Only one index is needed.
This index must be a unique index.

I’m sure you can see that this is a typical key-value (KV) scenario. Since there are no other indexes, there is no need to consider the size of leaf nodes for other indexes.

At this point, we should prioritize the principle of “use primary key queries as much as possible” mentioned in the previous paragraph and directly set this index as the primary key to avoid having to search two trees for each query.

Summary #

Today, I analyzed the data structures available in database engines and introduced the B+ tree structure used by InnoDB and why InnoDB chose it. B+ trees can work well with the read and write characteristics of disks, reducing the number of disk accesses for each query.

Since InnoDB is an index-organized table, in general, I would recommend creating an auto-increment primary key to minimize the space occupied by non-primary key indexes. However, there are no absolutes, and I also discussed with you the use cases for using business logic fields as primary keys.

Lastly, I want to leave you with a question. For the InnoDB table T in the example above, if you want to rebuild the index k, you can write the two SQL statements like this:

alter table T drop index k;
alter table T add index(k);

If you want to rebuild the primary key index, you can write them like this:

alter table T drop primary key;
alter table T add primary key(id);

My question is, what is your understanding of these two methods of index rebuilding? If they are not appropriate, why not, and what would be a better approach?

You can write your thoughts and opinions in the comments section, and I will provide my reference answer at the end of the next article. Thank you for listening, and feel free to share this article with more friends to read together.

Previous Question Answer #

The question I left you with at the end of the previous article was: How to avoid the impact of long transactions on business?

This question can be approached from both the application development side and the database side.

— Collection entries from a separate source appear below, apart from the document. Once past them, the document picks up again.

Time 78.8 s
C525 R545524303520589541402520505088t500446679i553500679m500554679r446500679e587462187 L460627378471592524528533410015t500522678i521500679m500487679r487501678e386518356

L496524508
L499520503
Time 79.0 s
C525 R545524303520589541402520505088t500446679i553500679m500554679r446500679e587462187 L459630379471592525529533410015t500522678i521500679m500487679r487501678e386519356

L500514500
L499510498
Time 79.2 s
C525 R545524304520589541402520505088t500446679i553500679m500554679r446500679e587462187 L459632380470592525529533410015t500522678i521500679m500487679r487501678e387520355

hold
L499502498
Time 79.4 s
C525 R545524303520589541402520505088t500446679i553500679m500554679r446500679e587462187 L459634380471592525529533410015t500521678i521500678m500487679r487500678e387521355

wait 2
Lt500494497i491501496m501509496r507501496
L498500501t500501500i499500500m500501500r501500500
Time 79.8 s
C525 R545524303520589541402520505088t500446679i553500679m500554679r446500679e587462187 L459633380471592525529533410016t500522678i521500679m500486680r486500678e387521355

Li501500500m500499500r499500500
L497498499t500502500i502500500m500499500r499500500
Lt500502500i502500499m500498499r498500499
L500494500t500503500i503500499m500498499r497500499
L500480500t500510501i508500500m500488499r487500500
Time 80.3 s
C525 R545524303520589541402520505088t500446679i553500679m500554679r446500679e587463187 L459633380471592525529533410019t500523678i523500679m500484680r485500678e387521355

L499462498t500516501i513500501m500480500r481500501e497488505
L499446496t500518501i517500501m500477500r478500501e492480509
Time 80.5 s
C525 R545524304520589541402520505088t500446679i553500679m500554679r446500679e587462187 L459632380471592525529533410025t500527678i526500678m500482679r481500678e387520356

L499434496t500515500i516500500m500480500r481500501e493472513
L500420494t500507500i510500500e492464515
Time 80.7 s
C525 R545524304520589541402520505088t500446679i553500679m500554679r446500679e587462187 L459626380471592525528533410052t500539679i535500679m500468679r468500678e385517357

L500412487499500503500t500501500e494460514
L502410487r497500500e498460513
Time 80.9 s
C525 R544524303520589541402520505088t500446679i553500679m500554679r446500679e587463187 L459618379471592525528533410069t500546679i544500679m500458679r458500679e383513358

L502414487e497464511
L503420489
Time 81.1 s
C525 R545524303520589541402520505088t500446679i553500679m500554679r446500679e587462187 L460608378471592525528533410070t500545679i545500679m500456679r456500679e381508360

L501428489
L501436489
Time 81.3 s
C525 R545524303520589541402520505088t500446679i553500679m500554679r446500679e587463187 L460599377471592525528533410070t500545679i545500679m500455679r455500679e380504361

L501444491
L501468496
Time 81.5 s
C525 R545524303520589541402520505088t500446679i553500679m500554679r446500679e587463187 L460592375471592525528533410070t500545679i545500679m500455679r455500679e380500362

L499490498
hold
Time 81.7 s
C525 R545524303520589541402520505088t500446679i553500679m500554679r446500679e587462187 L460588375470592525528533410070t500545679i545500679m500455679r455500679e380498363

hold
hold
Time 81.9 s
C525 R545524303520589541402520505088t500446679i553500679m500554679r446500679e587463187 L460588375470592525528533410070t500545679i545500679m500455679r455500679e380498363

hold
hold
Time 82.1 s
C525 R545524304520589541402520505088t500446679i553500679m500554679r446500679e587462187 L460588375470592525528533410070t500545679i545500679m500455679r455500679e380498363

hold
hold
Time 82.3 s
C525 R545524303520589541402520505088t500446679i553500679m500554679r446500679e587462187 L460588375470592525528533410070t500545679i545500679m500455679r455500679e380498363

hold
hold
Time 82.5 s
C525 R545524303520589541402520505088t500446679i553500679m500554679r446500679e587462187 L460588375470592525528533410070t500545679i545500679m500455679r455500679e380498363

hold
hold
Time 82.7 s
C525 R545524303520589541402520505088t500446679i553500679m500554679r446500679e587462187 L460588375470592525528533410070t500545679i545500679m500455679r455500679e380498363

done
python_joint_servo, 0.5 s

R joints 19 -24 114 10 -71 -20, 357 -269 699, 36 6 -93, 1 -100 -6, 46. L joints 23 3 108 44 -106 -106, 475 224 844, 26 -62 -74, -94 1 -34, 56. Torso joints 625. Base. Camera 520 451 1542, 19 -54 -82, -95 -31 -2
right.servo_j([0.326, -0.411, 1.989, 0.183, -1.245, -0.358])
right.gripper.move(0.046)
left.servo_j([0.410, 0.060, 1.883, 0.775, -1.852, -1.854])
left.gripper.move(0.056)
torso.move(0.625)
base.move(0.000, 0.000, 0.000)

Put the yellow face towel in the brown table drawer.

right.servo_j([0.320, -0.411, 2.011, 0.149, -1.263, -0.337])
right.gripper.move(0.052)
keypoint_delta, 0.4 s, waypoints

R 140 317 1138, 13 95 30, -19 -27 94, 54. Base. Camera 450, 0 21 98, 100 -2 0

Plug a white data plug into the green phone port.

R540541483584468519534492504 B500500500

First, let’s look at it from the application development side:

Check whether set autocommit=0 is used. This can be done in the testing environment by enabling the MySQL general_log and running a business logic randomly to confirm through the log. Usually, if a framework sets this value, it will also provide parameters to control the behavior. Your goal is to change it to 1.
Check if there are unnecessary read-only transactions. Some frameworks tend to put any statement inside a begin/commit block. I have seen cases where the business logic does not require this, but several select statements are still put in the transaction. These read-only transactions can be removed.
When the business connects to the database, based on the estimate of the business itself, control the maximum execution time of each statement using the SET MAX_EXECUTION_TIME command to prevent a single statement from accidentally executing for too long. (Why accidentally? This type of case will be mentioned in future articles.)

Next, let’s look at it from the database side:

Monitor the information_schema.Innodb_trx table and set a long transaction threshold. If it exceeds the threshold, send an alert or kill the transaction.
Percona’s pt-kill tool is good, I recommend using it.
Require the output of all general_log during business function testing, analyze the log behavior, and discover problems in advance.
If you are using MySQL 5.6 or a newer version, set innodb_undo_tablespaces to 2 (or a larger value). If there is indeed a large transaction causing a large rollback segment, it will be easier to clean up after setting this value.